Despite remaining a hotbed for the virus, Delhi further relaxed its lockdown this, demanding 78 percent of the working population to return to work. Because a typical 9-to-5 worker will start his day with a cup of chai, pick up biryani for lunch (washing it down with another cup of chai), and end the day with a bowl of juicy momos made by his neighborhood momowala, this has meant business has started to pick back up, ever-so-slowly, for street food vendors — albeit a little differently.
Some street food vendors have been considering offering their menus through third-party online ordering apps. Working with delivery apps means street vendors are assured business, with no limits on capacity, and provided the systems needed for handling digital, cashless purchases.

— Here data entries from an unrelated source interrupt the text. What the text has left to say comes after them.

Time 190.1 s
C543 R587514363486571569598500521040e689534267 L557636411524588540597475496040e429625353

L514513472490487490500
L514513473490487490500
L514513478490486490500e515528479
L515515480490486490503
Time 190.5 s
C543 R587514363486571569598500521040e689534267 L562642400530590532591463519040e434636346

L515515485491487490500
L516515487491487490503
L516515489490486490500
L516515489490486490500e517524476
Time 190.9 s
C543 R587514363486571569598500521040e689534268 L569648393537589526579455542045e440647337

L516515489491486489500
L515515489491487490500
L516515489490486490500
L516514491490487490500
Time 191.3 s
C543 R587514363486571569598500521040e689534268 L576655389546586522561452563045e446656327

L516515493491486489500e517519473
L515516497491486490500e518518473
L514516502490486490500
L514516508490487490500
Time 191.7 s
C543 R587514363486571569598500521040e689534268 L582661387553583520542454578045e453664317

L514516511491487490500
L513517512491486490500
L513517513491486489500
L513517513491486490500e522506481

Simple, small assurances (but assurances nonetheless) that those in the unorganized sector, which makes up 93 percent of India’s workforce, have long lacked.
It’s not a completely stress-free transition. Saim Qureshi, owner of the family-run food joint Kashmiri Kebab Point, is one of the few vendors who’s made the tough decision to offer his menu through an app, despite surmounting fees. “Customers prefer online orders now,” Qureshi sighed.
Kanpur-based media professional Bilal Sheikh is one of these customers. Since returning to work, he’s resumed his daily patronage of his favorite biryani vendor; only now, he places his lunch order for delivery through an online app.
Sapra insists that the long-term future of street food will ultimately depend on the creation of a representative body — one that can advocate for protections for vendors, enforcement of sanitary and social distancing guidelines, and the adoption of cashless systems. Only then might customers feel comfortable eating out again. Until then, the culture surrounding street food remains a distant memory.